Right now we are in beta phase 2.0.0b_X_. We'll shift to release candidate 2.0.0rc_X_ around the time the paper is being reviewed, and a full release 2.0.0 sometime after the paper is published. Subsequently, we'll need to iterate version numbers every time we push to PyPi or Anaconda.

Semantic Versioning Summary

Given a version number MAJOR.MINOR.PATCH, increment the:

  1. MAJOR version when you make incompatible API changes,
  2. MINOR version when you add functionality in a backwards-compatible manner, and
  3. PATCH version when you make backwards-compatible bug fixes.

Additional labels for pre-release and build metadata are available as extensions to the MAJOR.MINOR.PATCH format.

Ideally, every validated pull request to the main branch would increment the version number, and there is probably some software available to help automate that. Minimally, we will need to manually increment the version number whenever we introduce a change that requires reformatting/upgrading the input files.
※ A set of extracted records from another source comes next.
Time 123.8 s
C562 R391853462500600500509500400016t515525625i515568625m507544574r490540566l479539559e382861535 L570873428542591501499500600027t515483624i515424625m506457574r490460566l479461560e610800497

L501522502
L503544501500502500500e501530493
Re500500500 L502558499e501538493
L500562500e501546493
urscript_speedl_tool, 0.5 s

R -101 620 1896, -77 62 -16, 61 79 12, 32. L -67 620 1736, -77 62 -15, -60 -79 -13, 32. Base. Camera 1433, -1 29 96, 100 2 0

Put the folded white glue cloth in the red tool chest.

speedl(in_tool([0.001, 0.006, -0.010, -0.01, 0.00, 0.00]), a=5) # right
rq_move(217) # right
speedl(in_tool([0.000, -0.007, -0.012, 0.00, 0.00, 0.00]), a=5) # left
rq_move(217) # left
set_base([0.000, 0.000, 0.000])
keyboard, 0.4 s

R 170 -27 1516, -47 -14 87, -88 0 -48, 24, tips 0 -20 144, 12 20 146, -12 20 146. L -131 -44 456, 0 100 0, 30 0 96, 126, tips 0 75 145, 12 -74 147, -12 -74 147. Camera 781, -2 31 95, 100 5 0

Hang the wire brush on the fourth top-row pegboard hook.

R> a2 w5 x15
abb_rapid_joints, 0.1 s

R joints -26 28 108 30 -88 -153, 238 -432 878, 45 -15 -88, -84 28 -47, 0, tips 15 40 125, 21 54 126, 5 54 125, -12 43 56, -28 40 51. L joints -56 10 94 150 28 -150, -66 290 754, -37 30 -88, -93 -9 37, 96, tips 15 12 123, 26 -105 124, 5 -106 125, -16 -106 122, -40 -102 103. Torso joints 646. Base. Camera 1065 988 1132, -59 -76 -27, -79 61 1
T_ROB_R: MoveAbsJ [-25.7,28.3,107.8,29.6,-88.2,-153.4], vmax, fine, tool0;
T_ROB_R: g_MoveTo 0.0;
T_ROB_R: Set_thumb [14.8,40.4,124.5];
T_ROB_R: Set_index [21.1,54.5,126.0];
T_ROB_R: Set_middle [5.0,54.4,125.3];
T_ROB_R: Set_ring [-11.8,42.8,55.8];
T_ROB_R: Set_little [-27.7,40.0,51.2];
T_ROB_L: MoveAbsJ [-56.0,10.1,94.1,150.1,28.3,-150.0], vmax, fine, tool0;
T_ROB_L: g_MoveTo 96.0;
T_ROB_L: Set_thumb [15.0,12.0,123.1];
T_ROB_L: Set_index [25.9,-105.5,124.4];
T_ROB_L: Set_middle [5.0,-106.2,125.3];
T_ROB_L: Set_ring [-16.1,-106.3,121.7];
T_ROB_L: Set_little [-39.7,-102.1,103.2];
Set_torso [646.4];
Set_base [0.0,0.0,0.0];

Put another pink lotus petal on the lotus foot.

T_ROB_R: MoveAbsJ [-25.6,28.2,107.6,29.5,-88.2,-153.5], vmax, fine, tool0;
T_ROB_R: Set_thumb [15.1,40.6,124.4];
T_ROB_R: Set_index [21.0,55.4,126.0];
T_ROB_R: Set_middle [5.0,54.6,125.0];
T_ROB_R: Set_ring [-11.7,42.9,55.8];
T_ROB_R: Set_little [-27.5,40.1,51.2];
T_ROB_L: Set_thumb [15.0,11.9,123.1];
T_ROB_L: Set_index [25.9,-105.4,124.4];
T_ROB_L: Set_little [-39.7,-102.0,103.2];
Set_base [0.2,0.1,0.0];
Typically, those changes would increment MINOR, but we are currently in beta stage, so we are incrementing the beta suffix

We also have an option to use developer versions *2.0.0dev_X_ for playing around with things that are primarily meant for other developers, but I don't know if that will offer any benefit over feature-specific git branches.

Does anyone have questions, comments, amendments or counter-proposals?